In Kara Homes, Inc. v. Nat’l City Bank (In re Kara Homes, Inc.), 363 B.R. 399, 406 (Bankr. D.N.J. 2007), the court identified three criteria for a chapter 11 debtor to be considered a SARE debtor:

  • real property constituting a single property or project, other than residential real property with fewer than four residential units;
  • real property must generate substantially all the income of the debtor;
  • debtor not be involved in any substantial business other than operation of its real property and activities incidental thereto.

In Kara Homes, Inc. v. Nat’l City Bank (In re Kara Homes, Inc.), the court held that debtors in the business of acquiring land, constructing, and selling homes were SARE debtors. Without the sale or lease of the property, the debtors had no income expectation.

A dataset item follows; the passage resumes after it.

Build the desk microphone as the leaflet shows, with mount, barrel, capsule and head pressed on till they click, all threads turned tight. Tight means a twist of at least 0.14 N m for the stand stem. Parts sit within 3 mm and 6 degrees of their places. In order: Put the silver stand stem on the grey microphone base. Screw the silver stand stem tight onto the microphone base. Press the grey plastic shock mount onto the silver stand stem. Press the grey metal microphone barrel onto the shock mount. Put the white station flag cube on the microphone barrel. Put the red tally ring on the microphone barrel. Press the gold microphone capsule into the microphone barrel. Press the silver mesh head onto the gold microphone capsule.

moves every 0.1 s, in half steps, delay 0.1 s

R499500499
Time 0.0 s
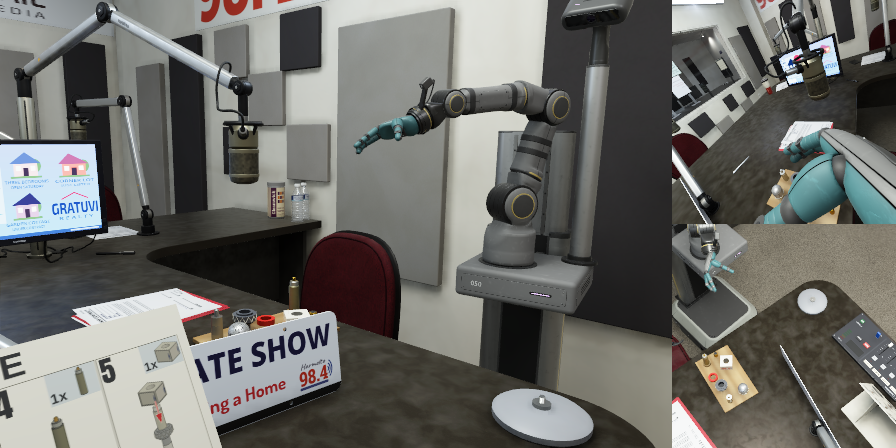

A debtor can establish it is not a SARE case if it shows property is not being used only for rental. For example, a country club or hotel in Sacramento or San Francisco would not be considered a SARE debtor because it generates revenues from catering, restaurants, spa services, and gift merchandise, not just operation of the property. According to Centofante v. CBJ Dev., Inc. (In re CBJ Dev., Inc.), 202 B.R. 467 (B.A.P. 9th Cir. 1996), hotel operations are not the mere operation of a property because it requires:

  • substantial number of employees;
  • actively maintaining each room;
  • cleaning bed sheets and towels; and
  • providing guest amenities like phone service.

In In re Club Golf Partners, L.P., No. 07-40096, 2007 WL 1176010 (E.D. Tex. Apr. 20, 2007), the debtor is a limited partnership that owns and operates a golf club with golf course, a driving range, tennis courts, clubhouse, and restaurant. The court holds the debtor is not a SARE because it operates revenue-producing activities on the property, including the employment of third-party personnel integral to revenue production, selling memberships, charging fees or prices for access to the golf course, use of golf carts, use of driving range, use of tennis courts, sale of merchandise in its shop, sale of food and beverages (beer, wine) in the restaurant, and use of clubhouse for events.

Appointment of a Trustee

Although the appointment of a case trustee is rare in a chapter 11 case, a party in interest or the US trustee can request the appointment of a case trustee prior to confirmation. Some reasons for appointing a trustee include fraud, dishonesty, incompetence, or gross mismanagement, or if such an appointment is in the interest of creditors, any equity security holders, and other interests of the estate.

The US trustee appoints the trustee who manages of the property of the bankruptcy estate, operation of the debtor's business, and the filing of a plan of reorganization. Prior to filing the reorganization plan, the trustee may do a study of the estate assets to determine the market value.